There are currently no CCF data to justify departing from the assumption that, as BETA decreases (i.e., improves), successive improvements become proportionately harder to achieve. Thus the relationship of the BETA factor to the RAW SCORE [(ΣA × C) + ΣB] is assumed to be exponential and this nonlinearity is reflected in the equation which translates the raw score into a BETA factor.

(g). Equipment type

The scoring has been developed separately for programmable and non-programmable equipment, in order to reflect the slightly different criteria which apply to each type of equipment.

(h). Calibration

The model has been calibrated against field data.
Scoring criteria were developed to cover each of the categories (i.e., separation, diversity, complexity, assessment, procedures, competence, environmental control, and environmental test). Questions have been assembled to reflect the likely features which defend against CCF. The scores were then adjusted to take account of the relative contributions to CCF in each area, as shown in the author's data. The score values have been weighted to calibrate the model against the data.
When addressing each question (in Appendix 3) a score less than the maximum of 100% may be entered. For example, in the first question, if the judgment is that only 50% of the cables are separated then 50% of the maximum scores (15 and 52) may be entered in each of the (A) and (B) columns (7.5 and 26).
The checklists are presented in two forms (listed in Appendix 3) because the questions applicable to programmable equipments will be slightly different to those necessary for non-programmable items (e.g., field devices and instrumentation).
The headings (expanded with scores in Appendix 3) are:
(1) Separation/Segregation
(2) Diversity
(3) Complexity/Design/Application/Maturity/Experience
(4) Assessment/Analysis and Feedback of Data
(5) Procedures/Human Interface
(6) Competence/Training/Safety Culture
(7) Environmental Control
(8) Environmental Testing
Assessment of the diagnostic interval factor (C)
In order to establish the (C) score, it is necessary to address the effect of diagnostic frequency. The diagnostic coverage, expressed as a percentage, is an estimate of the proportion of failures which would be detected by the proof test or auto test.

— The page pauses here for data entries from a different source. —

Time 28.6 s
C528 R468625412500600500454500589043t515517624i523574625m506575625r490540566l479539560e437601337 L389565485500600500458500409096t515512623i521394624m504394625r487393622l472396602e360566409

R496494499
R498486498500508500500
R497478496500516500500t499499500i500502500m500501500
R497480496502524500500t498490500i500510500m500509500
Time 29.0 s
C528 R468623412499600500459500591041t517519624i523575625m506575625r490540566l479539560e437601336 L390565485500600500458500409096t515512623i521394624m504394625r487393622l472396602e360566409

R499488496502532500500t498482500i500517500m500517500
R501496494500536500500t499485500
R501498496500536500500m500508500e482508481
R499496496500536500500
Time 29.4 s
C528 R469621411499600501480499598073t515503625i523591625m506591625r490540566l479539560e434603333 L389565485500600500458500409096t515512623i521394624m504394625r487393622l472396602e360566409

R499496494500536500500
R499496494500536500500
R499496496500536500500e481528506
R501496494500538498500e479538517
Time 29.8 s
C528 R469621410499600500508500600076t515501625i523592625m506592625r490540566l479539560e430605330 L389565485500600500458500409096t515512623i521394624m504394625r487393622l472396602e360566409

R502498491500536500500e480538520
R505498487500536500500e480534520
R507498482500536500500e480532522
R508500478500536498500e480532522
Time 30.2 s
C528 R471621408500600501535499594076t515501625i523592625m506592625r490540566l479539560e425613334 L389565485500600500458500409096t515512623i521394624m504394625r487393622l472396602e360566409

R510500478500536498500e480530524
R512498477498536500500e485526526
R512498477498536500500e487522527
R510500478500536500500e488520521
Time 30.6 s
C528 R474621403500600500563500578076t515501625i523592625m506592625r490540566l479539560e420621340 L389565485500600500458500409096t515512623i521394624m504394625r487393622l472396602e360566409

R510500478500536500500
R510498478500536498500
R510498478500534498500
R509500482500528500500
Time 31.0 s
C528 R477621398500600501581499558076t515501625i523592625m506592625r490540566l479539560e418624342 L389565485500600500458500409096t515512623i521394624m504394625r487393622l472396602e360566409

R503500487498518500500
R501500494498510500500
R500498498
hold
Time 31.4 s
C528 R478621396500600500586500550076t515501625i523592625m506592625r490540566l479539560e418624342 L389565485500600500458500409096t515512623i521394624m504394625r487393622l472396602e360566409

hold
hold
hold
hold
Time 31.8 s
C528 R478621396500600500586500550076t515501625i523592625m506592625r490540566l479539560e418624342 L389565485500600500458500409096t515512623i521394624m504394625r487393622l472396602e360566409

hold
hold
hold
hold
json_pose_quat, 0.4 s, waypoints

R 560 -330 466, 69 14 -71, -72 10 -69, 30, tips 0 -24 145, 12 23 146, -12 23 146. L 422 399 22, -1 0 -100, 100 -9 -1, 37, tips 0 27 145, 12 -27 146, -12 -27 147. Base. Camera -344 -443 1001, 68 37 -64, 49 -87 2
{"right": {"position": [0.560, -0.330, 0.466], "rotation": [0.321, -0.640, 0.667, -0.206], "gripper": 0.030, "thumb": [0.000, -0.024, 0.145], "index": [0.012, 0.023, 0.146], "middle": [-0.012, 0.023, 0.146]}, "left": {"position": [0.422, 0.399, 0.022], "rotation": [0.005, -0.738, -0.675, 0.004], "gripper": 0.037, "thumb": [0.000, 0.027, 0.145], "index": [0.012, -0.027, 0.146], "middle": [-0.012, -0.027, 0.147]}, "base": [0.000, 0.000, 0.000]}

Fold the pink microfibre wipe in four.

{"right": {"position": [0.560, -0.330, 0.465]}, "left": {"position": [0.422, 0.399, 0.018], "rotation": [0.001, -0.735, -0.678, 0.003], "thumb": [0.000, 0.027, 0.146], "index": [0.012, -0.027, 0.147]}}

This can be estimated by judgment or, more formally, by applying FMEA at the component level to decide whether each failure would be revealed by the diagnostics.
An exponential model is used to reflect the increasing difficulty in further reducing BETA as the score increases. This is reflected in the following equation which is developed in Smith D J, 2000, “Developments in the use of failure rate data”:

ß=0.3exp(3.4S/2624)

image

However, the basic BETA model applies to simple “one out of two” redundancy. In other words, with a pair of redundant items the “top event” is the failure of both items. However, as the number of voted systems increases (in other words N > 2) the proportion of common cause failures varies and the value of β needs to be modified. The reason for this can be understood by thinking about two extreme cases:
1 out of 6
In this case only one out of the six items is required to work and up to five failures can be tolerated. Thus, in the event of a common cause failure, five more failures need to be provoked by the common cause. This is less likely than the “one out of two” case and β will be smaller (see tables below).
5 out of 6.
In this case five out of the six items are required to work and only one failure can be tolerated. Thus, in the event of a common cause failure, there are five items to which the common cause failures could apply. This is more likely than the “one out of two” case and β will be greater (see tables below).
This is an area of much debate. There is no empirical data and the models are a matter of conjecture based on opinions of various contributors. There is not a great deal of consistency between the various suggestions. It is thus a highly controversial and uncertain area. The original suggestions were from a SINTEF paper (in 2006) which were the MooN factors originally used in the Technis BETAPLUS package version 3.0. The SINTEF paper was revised (in 2010) and again in 2013. The IEC 61508 (2010) guidance is similar but not identical (Table 5.10). The SINTEF(2013) values are shown in Table 5.11. The BETAPLUS (now Version 4.0) compromise is shown in Appendix 3.

Table 5.10

BETA(MooN) factor IEC 61508.

M = 1M = 2M = 3M = 4
N = 21
N = 30.51.5
N = 40.30.61.75
N = 50.20.40.82

image

Table 5.11

BETA(MooN) factor SINTEF(2013).

M = 1M = 2M = 3M = 4
N = 21
N = 30.52
N = 40.31.12.8
N = 50.20.81.63.6

image

5.2.3. Fault Tree Analysis

Whereas the RBD provides a graphical means of expressing redundancy in terms of “parallel” blocks repressing successful operation, fault tree analysis expresses the same concept in terms of paths of failure. The system failure mode in question is referred to as the Top Event and the paths of the tree represent combinations of event failures leading to the Top Event. The underlying mathematics is exactly the same. Figure 5.4 shows the OR gate which is equivalent to Figure 5.1 and the AND gate which is equivalent to Figure 5.2.
image
Figure 5.4 Series and parallel equivalent to AND and OR.
Figure 5.5 shows a typical fault tree modeling the loss of fire water arising from the failure of a pump, a motor, the detection, or the combined failure of both power sources.
In order to allow for common cause failures in the fault tree model, additional gates are drawn as shown in the following examples. Figure 5.8 shows the RBD of Figure 5.6 in fault tree form.
The CCF can be seen to defeat the redundancy by introducing an OR gate along with the redundant G1 gate.
Figure 5.7 shows another example, this time of “two out of three” redundancy, where a voted gate is used.
image
Figure 5.5 Example of a fault tree (A) with equivalent block diagram (B).
A highly cost-effective fault tree package is the Technis TTREE package.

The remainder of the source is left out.